Kelen: A gente tem que voltar pro acampamento. Lá tem muita coisa pra fazer. Judith: Foi muito bom conhecer vocês!

Wendel: Pra gente também. Aguyje. Kelen: Aguyje.

Paulinho: A o quê?

Pâmela: Aguyje. Em guarani, é tipo assim... uma coisa perfeita. Kelen: Mas pode entender também como obrigada.

Judith: Guarani? Nunca ouvi falar! É tipo inglês? Paulinho: Guarani é coisa de índio. Vocês são índios?

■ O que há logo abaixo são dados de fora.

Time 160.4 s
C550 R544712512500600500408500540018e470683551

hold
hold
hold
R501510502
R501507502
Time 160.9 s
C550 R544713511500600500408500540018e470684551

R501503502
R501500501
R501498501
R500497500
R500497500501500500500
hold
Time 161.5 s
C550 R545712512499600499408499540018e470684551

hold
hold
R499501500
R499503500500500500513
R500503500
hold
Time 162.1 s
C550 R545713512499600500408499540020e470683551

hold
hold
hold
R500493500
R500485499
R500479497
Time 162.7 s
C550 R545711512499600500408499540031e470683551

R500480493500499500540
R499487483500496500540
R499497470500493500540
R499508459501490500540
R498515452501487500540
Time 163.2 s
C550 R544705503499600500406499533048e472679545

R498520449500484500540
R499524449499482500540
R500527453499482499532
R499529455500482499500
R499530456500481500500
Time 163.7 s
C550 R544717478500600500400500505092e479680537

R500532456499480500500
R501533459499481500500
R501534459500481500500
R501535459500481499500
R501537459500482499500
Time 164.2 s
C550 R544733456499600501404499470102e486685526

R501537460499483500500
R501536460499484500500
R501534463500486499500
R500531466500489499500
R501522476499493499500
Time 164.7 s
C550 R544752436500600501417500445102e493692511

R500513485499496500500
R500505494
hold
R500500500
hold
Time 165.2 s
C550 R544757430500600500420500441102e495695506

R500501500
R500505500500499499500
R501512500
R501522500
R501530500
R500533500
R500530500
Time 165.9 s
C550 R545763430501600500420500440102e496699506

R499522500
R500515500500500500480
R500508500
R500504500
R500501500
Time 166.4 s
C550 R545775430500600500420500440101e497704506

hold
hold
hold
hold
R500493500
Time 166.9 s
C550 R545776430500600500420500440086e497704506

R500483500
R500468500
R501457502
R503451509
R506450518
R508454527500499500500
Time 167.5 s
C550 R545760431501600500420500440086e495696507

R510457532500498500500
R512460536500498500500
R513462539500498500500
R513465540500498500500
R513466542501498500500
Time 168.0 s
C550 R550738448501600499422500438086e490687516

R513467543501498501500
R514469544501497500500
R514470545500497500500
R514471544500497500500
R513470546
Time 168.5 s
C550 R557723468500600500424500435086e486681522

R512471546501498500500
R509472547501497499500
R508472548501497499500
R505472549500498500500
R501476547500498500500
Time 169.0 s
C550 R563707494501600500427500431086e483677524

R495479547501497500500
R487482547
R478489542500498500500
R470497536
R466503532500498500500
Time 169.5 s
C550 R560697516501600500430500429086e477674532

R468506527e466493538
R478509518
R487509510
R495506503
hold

Wendel: (orgulhoso) O pai fala que nós somos árajeguaka76 - enfeites do universo.

Judith e Paulinho riem.

Pâmela: Do que vocês estão rindo? Kelen: Vocês tão rindo da gente?

Os dois ficam sérios. Pausa.

Judith: Desculpa, não foi por mal. Paulinho: Vocês são índios mesmo? Wendel: Como assim?

Judith: É que vocês não têm cocar, e nem saia de índio com penas! Pâmela: E por que eu tenho que vestir isso?

Paulinho: Porque isso que é roupa de índio!

Judith: Por que vocês não pintam o rosto e nem usam arco-e-flecha, que nem nos livros da escola?

Pâmela: Sua boba! Você não sabe de nada! Wendel: Vamos embora, gente! (eles saem) Kellen:Jaha77.

Pâmela:(saindo)Mitãkuña’ivaí78!

Judith: Espera! (pequena pausa) Puxa, Paulinho, acho que eles ficaram chateados com a gente...

Paulinho: Chateados por quê?

Pausa

Judith: E a gente também ficou falando o que eles tinham que fazer, como tinham que se vestir... (pausa) QUE HORRÍVEL!!!! A gente fez com eles igual fazem comigo!

Paulinho: Como assim? Você não é índia! Por acaso alguém fala com você pra usar arco e flecha, cocar e roupas de índio?

Judith: Não, mas falam que eu sou menina e tenho que usar saia, vestidinho, laço de fita... é a mesma coisa! Ninguém devia dizer pra ninguém o que vestir e o que fazer! Isso não é legal!

Pausa

Paulinho: Sabe, Judith, eu acho que fazem isso com todo mundo! Comigo, com você, (acende-se a luz da plateia) com eles todos! Vivem nos dizendo o que podemos e o que não podemos fazer para ser aquilo que querem que a gente seja! E aí se a gente não faz o que eles querem, riem da gente... ou batem... Comigo é assim: todo mundo diz que eu tenho que ser forte, tenho que brigar, não posso dançar, não posso usar roupas coloridas... eu tento fazer tudo direitinho, mas nem sempre eu consigo... (pausa) às vezes eu fico triste e me dá vontade de chorar, como todo mundo, mas se eu choro na frente dos outros, me dizem que pareço uma menina... CANÇÃO DAS AZEITONAS

Letra: Christian Bruel, Júnia Pereira e Tatá Santana Música: Tatá Santana

76 Enfeite ou adorno do tempo/espaço (tradução nossa). 77Expressão kaiowá que significa “Vamos” (tradução livre).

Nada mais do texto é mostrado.